Unfortunately, in his pursuit of the exhaustive, Whitehead also serves up …half a dozen other interludes that read, at times, like the work of somebody getting $2 a word.

If Franzen says you’re too wordy, that’s something to pay attention to.

But, Franzen also says that just when you are frustrated you stumble across a sentence or passage or chapter that draws you back in, despite the rambling and un-urgent narrative. I found this absolutely true.

Impressive, often entertaining (one bit about air quotes will stay with me for life), but a little too wordy, and a little too cerebral and lacking in emotion, for me to urge it on all and sundry.

“The Orphan Master’s Son” by Adam Johnson

Friday, February 15th, 2013

orphan

The Orphan Master’s Son by Adam Johnson, a selection for the 2013 Tournament of Books, is exactly the kind of book I’ve come to hope for from the tournament. I’d heard that it was good, but not until I read it myself, and it reached out and dragged me into it for 440 odd pages, did I appreciate HOW good, or how glad I am to have this book in my life now.

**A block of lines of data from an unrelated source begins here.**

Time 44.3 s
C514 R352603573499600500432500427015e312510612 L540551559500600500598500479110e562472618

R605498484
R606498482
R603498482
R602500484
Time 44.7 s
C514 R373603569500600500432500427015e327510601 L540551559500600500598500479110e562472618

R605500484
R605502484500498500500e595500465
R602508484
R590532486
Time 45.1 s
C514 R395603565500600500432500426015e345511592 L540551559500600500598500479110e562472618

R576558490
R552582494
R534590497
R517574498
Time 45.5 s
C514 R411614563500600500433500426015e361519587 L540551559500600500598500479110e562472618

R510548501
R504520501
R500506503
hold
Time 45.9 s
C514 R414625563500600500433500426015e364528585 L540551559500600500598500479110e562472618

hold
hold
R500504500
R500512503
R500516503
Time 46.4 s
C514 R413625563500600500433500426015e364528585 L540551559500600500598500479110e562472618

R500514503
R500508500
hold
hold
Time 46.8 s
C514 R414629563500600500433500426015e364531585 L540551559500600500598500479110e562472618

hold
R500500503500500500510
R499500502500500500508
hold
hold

A boy in North Korea, who is NOT an orphan as he defensively tells people throughout his life, grows up and has improbable adventures with unbelievable coincidences. Horrible and wondrous things happen. It’s like a Dickens story set in a communist state, the details of which are so insane it reads like satire, but probably isn’t. Especially in the second half of the book, point of view and time switch suddenly and often, yet I didn’t have trouble following the narrative. This reminded me of David Mitchell’s The Thousand Autumns of Jacob de Zoet, except without the bat$hit crazy magic stuff. Kim Jong Il = bat$hit crazy all by himself, no magic needed. I loved this book, and highly recommend it.